The sound of breaking glass filled the chapel before any of us could say another word. Lucian pressed me behind him, his body acting as a shield and moved quickly. His voice a low growl, he said, "Stay close." The air grew heavy, infused with a dark energy that caused my back of the neck's hair to stand on edge.
From the shadows came a black figure whose face was hidden but whose presence was unquestionably frightening. "Lucian Grey," the man stated with a venomous voice. "Still playing the hero, I note."
"What do you wish for?" Lucian demanded, his body poised for attack. The apparition laughed-a hollow, icy sound that chilled my spine. "Obviously, the female. Turn her over; I might let you survive." Lucian hissed, his eyes ablaze with a wild light over his dead body.
"That can be set up," the man said, approaching. Lucian lunged for the creature, his motions a blur; the air around us buzzed with vitality. Their force of impact rocked the ground under us in a conflict of power. Heart pounding, I staggered back as the fight continued.

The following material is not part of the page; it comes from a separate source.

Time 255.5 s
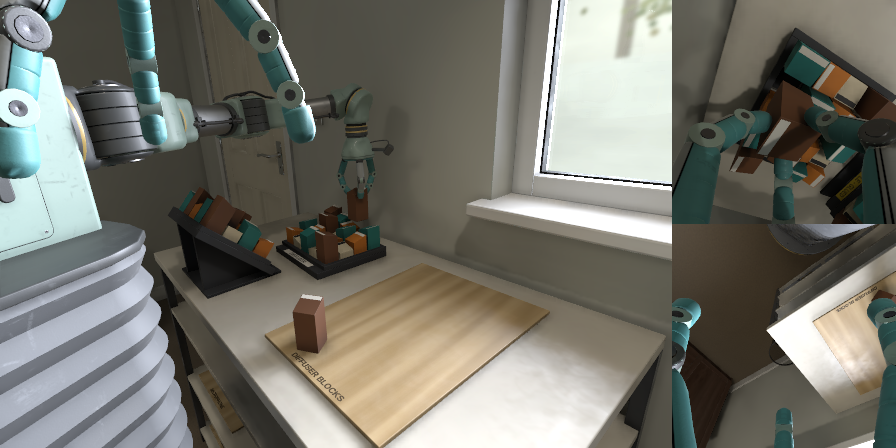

Then I sensed it-a stinging, searing anguish in my chest. Downward, I saw a brilliant mark-complex and ancient-like a brand seared into my soul spreading across my skin. "Calla," Lucian spoke with a far-off, terrified quality.

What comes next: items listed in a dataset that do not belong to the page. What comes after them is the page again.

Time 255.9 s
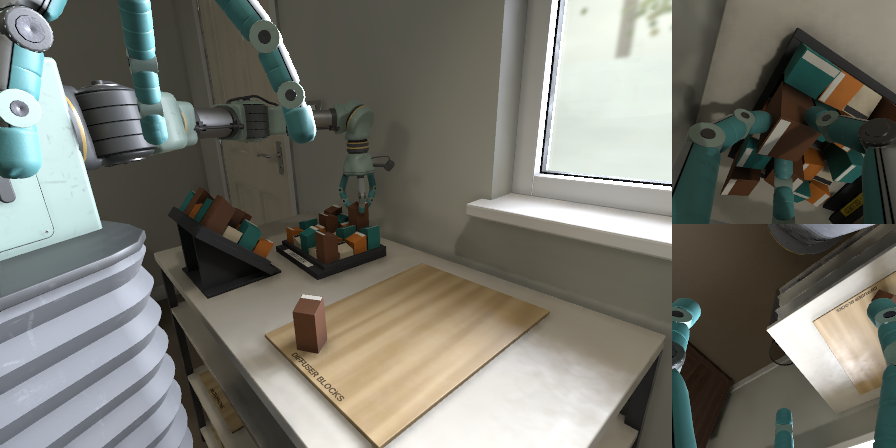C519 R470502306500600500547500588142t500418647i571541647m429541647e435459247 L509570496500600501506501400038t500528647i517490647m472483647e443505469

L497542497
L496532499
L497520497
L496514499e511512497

The person turned to look at me, triumph shining in their eyes. "It's begun," they said, their voice nearly respectful. "She is waking." "Why didn't you tell me this could kill me?" I stumbled into the clearing, gripping my chest where the luminous symbol still pulsed weakly under my skin.
The jungle was eerily still, save for the sound of my strained breathing. Lucian was close behind me, his voice sharp and strained. "Because I didn't know it would happen this soon." "That's not good enough!" I whirled on him, my rage spilling out.
"I deserve the truth, Lucian. You keep telling me to trust you, but you've done nothing but keep me in the dark!" He paused in his tracks, his hands clenched at his sides. "You think I like this? Watching you suffer because of something I couldn't stop? I've spent centuries attempting to break this curse, Calla. Centuries! And now you're tangled in it because of me."
"Then twist me!" I broke off in a snapping voice. "Change it, Lucian." I object to being involved in this!